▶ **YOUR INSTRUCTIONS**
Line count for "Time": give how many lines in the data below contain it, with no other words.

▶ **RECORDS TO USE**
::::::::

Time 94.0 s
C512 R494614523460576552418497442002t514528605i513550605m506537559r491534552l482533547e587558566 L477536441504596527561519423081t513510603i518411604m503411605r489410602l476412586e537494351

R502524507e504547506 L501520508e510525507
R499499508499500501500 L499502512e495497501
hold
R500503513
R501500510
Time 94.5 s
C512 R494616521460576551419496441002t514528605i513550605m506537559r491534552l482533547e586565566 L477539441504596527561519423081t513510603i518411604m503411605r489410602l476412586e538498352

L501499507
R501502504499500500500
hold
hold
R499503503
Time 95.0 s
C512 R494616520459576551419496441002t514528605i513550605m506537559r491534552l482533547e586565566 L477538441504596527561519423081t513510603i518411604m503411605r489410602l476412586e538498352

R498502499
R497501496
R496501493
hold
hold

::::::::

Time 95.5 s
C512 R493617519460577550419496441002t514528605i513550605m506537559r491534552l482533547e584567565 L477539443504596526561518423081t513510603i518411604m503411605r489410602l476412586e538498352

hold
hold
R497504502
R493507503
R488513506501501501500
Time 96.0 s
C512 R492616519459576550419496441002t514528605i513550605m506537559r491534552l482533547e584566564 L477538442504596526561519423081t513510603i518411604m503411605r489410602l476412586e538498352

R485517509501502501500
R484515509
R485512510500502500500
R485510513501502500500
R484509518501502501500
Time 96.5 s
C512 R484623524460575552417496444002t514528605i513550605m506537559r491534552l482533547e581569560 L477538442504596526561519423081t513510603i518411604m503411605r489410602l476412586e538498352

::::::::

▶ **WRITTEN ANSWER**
6